Chase Distillery has just given hard seltzers a British twist

Jacopo Mazzeo

Jacopo Mazzeo

05 August 2020

Last month, Herefordshire-based distillery Chase embraced the hard seltzer trend with the release of its range of Gin Seltzers. Jacopo Mazzeo caught up with founder James Chase to explore how the distillery developed a product tailored for the UK market

It was only last year that the hard seltzer craze took over the United States, and yet it feels like the category has been around forever. The Americans developed such an unquenchable thirst for alcoholic flavoured waters that in September 2019, local media reported a nationwide shortage of White Claw, America’s leading hard seltzer brand.
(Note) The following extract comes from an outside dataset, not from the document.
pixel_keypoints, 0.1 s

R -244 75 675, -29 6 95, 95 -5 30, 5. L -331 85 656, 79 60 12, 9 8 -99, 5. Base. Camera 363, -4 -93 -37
Meanwhile, in the UK, the category seemed far from taking off. At least until the past few months’ oodles of new releases (which team Imbibe swiftly reviewed in the Community Edition of the magazine) proved that our market was ready for it. Not even the Covid-19 lockdown managed to hinder the hard seltzer charge. If anything, it made it stronger.

One such release clearly stood out for its somewhat understated uniqueness – Chase Distillery’s range of Gin Seltzers.

A 'decent' base alcohol

Chase's Gin Seltzers were launched on the market in early July: ‘we turned around the whole project in a month,’ says director James Chase.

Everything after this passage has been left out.